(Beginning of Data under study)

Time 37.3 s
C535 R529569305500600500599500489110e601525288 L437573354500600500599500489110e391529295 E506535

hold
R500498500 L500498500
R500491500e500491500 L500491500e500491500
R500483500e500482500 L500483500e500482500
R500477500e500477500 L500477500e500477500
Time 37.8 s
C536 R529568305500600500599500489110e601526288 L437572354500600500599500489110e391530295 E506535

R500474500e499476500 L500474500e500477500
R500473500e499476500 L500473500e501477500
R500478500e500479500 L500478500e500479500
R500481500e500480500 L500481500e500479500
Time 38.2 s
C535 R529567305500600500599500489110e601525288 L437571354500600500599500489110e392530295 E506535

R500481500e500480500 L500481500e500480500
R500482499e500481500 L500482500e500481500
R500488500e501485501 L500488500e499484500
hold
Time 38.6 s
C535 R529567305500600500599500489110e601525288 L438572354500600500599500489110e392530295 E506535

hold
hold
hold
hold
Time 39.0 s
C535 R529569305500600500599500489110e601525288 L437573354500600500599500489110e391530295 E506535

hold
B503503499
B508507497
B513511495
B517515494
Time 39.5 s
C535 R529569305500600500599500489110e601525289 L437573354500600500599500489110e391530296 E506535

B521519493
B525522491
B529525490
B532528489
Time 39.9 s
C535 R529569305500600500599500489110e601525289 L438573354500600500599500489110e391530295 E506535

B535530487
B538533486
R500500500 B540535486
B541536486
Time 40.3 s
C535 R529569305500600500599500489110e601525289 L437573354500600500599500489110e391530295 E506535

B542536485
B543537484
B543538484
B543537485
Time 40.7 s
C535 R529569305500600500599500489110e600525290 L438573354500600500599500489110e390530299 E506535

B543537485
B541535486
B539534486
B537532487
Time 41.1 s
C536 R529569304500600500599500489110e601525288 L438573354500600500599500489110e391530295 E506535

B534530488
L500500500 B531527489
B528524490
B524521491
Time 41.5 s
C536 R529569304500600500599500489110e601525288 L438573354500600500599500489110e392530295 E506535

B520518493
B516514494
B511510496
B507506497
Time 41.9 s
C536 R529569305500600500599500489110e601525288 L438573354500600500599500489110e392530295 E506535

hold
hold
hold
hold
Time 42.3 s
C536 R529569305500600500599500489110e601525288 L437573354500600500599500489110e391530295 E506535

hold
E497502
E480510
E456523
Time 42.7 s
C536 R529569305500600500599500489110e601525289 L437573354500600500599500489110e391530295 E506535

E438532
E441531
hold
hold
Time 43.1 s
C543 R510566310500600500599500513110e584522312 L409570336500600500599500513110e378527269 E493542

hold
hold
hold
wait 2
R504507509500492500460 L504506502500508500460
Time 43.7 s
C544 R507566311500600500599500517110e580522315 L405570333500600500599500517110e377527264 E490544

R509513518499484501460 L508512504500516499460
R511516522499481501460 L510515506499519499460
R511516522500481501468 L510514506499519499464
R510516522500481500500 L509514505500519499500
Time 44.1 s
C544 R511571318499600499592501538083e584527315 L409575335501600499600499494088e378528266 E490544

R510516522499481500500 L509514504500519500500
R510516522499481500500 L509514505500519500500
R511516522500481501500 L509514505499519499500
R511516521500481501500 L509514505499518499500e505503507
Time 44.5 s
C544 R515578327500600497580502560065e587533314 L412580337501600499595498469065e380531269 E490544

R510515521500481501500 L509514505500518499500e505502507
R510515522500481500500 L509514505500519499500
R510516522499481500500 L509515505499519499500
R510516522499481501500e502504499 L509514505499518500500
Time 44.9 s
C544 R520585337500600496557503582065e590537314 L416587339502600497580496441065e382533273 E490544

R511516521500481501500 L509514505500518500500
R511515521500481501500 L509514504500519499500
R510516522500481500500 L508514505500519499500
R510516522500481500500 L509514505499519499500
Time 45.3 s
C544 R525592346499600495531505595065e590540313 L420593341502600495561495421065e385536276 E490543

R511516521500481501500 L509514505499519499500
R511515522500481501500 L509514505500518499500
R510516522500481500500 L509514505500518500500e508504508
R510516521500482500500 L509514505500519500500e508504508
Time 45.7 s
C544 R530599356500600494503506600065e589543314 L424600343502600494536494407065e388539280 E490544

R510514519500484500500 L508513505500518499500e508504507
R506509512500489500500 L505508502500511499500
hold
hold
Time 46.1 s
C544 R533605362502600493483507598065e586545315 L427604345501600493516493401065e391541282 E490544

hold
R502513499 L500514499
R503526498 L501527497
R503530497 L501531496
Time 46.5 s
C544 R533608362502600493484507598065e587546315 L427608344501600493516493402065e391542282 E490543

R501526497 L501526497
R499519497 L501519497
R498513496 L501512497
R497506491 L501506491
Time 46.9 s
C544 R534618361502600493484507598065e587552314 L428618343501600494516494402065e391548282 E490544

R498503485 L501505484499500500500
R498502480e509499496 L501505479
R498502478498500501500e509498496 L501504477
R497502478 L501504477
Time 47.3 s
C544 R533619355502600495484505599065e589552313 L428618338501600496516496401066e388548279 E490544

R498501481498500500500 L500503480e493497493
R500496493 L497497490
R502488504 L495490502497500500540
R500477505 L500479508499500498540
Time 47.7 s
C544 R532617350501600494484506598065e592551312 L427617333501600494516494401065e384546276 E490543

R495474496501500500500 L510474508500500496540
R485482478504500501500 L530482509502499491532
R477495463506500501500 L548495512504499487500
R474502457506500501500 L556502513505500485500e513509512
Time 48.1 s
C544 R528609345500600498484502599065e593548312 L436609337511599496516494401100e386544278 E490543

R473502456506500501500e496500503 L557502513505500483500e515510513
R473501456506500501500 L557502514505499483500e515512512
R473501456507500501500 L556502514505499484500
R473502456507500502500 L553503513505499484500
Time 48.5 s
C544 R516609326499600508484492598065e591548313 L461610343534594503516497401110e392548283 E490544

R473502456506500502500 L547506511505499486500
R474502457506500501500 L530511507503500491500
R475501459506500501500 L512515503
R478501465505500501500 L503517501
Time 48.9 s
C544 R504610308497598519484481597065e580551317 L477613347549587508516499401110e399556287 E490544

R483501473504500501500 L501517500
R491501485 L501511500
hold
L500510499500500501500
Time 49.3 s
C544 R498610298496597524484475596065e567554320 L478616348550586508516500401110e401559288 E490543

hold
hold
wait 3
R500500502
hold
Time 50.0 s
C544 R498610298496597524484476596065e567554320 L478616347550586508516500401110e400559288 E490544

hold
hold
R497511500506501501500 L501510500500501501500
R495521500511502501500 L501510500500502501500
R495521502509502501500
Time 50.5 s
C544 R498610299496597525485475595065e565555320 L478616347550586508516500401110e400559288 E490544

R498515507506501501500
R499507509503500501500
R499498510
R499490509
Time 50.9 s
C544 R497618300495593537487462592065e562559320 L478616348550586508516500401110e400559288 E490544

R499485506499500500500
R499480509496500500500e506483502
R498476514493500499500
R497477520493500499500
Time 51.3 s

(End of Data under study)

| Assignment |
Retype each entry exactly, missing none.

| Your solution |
Time 37.3 s
C535 R529569305500600500599500489110e601525288 L437573354500600500599500489110e391529295 E506535

hold
R500498500 L500498500
R500491500e500491500 L500491500e500491500
R500483500e500482500 L500483500e500482500
R500477500e500477500 L500477500e500477500
Time 37.8 s
C536 R529568305500600500599500489110e601526288 L437572354500600500599500489110e391530295 E506535

R500474500e499476500 L500474500e500477500
R500473500e499476500 L500473500e501477500
R500478500e500479500 L500478500e500479500
R500481500e500480500 L500481500e500479500
Time 38.2 s
C535 R529567305500600500599500489110e601525288 L437571354500600500599500489110e392530295 E506535

R500481500e500480500 L500481500e500480500
R500482499e500481500 L500482500e500481500
R500488500e501485501 L500488500e499484500
hold
Time 38.6 s
C535 R529567305500600500599500489110e601525288 L438572354500600500599500489110e392530295 E506535

hold
hold
hold
hold
Time 39.0 s
C535 R529569305500600500599500489110e601525288 L437573354500600500599500489110e391530295 E506535

hold
B503503499
B508507497
B513511495
B517515494
Time 39.5 s
C535 R529569305500600500599500489110e601525289 L437573354500600500599500489110e391530296 E506535

B521519493
B525522491
B529525490
B532528489
Time 39.9 s
C535 R529569305500600500599500489110e601525289 L438573354500600500599500489110e391530295 E506535

B535530487
B538533486
R500500500 B540535486
B541536486
Time 40.3 s
C535 R529569305500600500599500489110e601525289 L437573354500600500599500489110e391530295 E506535

B542536485
B543537484
B543538484
B543537485
Time 40.7 s
C535 R529569305500600500599500489110e600525290 L438573354500600500599500489110e390530299 E506535

B543537485
B541535486
B539534486
B537532487
Time 41.1 s
C536 R529569304500600500599500489110e601525288 L438573354500600500599500489110e391530295 E506535

B534530488
L500500500 B531527489
B528524490
B524521491
Time 41.5 s
C536 R529569304500600500599500489110e601525288 L438573354500600500599500489110e392530295 E506535

B520518493
B516514494
B511510496
B507506497
Time 41.9 s
C536 R529569305500600500599500489110e601525288 L438573354500600500599500489110e392530295 E506535

hold
hold
hold
hold
Time 42.3 s
C536 R529569305500600500599500489110e601525288 L437573354500600500599500489110e391530295 E506535

hold
E497502
E480510
E456523
Time 42.7 s
C536 R529569305500600500599500489110e601525289 L437573354500600500599500489110e391530295 E506535

E438532
E441531
hold
hold
Time 43.1 s
C543 R510566310500600500599500513110e584522312 L409570336500600500599500513110e378527269 E493542

hold
hold
hold
wait 2
R504507509500492500460 L504506502500508500460
Time 43.7 s
C544 R507566311500600500599500517110e580522315 L405570333500600500599500517110e377527264 E490544

R509513518499484501460 L508512504500516499460
R511516522499481501460 L510515506499519499460
R511516522500481501468 L510514506499519499464
R510516522500481500500 L509514505500519499500
Time 44.1 s
C544 R511571318499600499592501538083e584527315 L409575335501600499600499494088e378528266 E490544

R510516522499481500500 L509514504500519500500
R510516522499481500500 L509514505500519500500
R511516522500481501500 L509514505499519499500
R511516521500481501500 L509514505499518499500e505503507
Time 44.5 s
C544 R515578327500600497580502560065e587533314 L412580337501600499595498469065e380531269 E490544

R510515521500481501500 L509514505500518499500e505502507
R510515522500481500500 L509514505500519499500
R510516522499481500500 L509515505499519499500
R510516522499481501500e502504499 L509514505499518500500
Time 44.9 s
C544 R520585337500600496557503582065e590537314 L416587339502600497580496441065e382533273 E490544

R511516521500481501500 L509514505500518500500
R511515521500481501500 L509514504500519499500
R510516522500481500500 L508514505500519499500
R510516522500481500500 L509514505499519499500
Time 45.3 s
C544 R525592346499600495531505595065e590540313 L420593341502600495561495421065e385536276 E490543

R511516521500481501500 L509514505499519499500
R511515522500481501500 L509514505500518499500
R510516522500481500500 L509514505500518500500e508504508
R510516521500482500500 L509514505500519500500e508504508
Time 45.7 s
C544 R530599356500600494503506600065e589543314 L424600343502600494536494407065e388539280 E490544

R510514519500484500500 L508513505500518499500e508504507
R506509512500489500500 L505508502500511499500
hold
hold
Time 46.1 s
C544 R533605362502600493483507598065e586545315 L427604345501600493516493401065e391541282 E490544

hold
R502513499 L500514499
R503526498 L501527497
R503530497 L501531496
Time 46.5 s
C544 R533608362502600493484507598065e587546315 L427608344501600493516493402065e391542282 E490543

R501526497 L501526497
R499519497 L501519497
R498513496 L501512497
R497506491 L501506491
Time 46.9 s
C544 R534618361502600493484507598065e587552314 L428618343501600494516494402065e391548282 E490544

R498503485 L501505484499500500500
R498502480e509499496 L501505479
R498502478498500501500e509498496 L501504477
R497502478 L501504477
Time 47.3 s
C544 R533619355502600495484505599065e589552313 L428618338501600496516496401066e388548279 E490544

R498501481498500500500 L500503480e493497493
R500496493 L497497490
R502488504 L495490502497500500540
R500477505 L500479508499500498540
Time 47.7 s
C544 R532617350501600494484506598065e592551312 L427617333501600494516494401065e384546276 E490543

R495474496501500500500 L510474508500500496540
R485482478504500501500 L530482509502499491532
R477495463506500501500 L548495512504499487500
R474502457506500501500 L556502513505500485500e513509512
Time 48.1 s
C544 R528609345500600498484502599065e593548312 L436609337511599496516494401100e386544278 E490543

R473502456506500501500e496500503 L557502513505500483500e515510513
R473501456506500501500 L557502514505499483500e515512512
R473501456507500501500 L556502514505499484500
R473502456507500502500 L553503513505499484500
Time 48.5 s
C544 R516609326499600508484492598065e591548313 L461610343534594503516497401110e392548283 E490544

R473502456506500502500 L547506511505499486500
R474502457506500501500 L530511507503500491500
R475501459506500501500 L512515503
R478501465505500501500 L503517501
Time 48.9 s
C544 R504610308497598519484481597065e580551317 L477613347549587508516499401110e399556287 E490544

R483501473504500501500 L501517500
R491501485 L501511500
hold
L500510499500500501500
Time 49.3 s
C544 R498610298496597524484475596065e567554320 L478616348550586508516500401110e401559288 E490543

hold
hold
wait 3
R500500502
hold
Time 50.0 s
C544 R498610298496597524484476596065e567554320 L478616347550586508516500401110e400559288 E490544

hold
hold
R497511500506501501500 L501510500500501501500
R495521500511502501500 L501510500500502501500
R495521502509502501500
Time 50.5 s
C544 R498610299496597525485475595065e565555320 L478616347550586508516500401110e400559288 E490544

R498515507506501501500
R499507509503500501500
R499498510
R499490509
Time 50.9 s
C544 R497618300495593537487462592065e562559320 L478616348550586508516500401110e400559288 E490544

R499485506499500500500
R499480509496500500500e506483502
R498476514493500499500
R497477520493500499500
Time 51.3 s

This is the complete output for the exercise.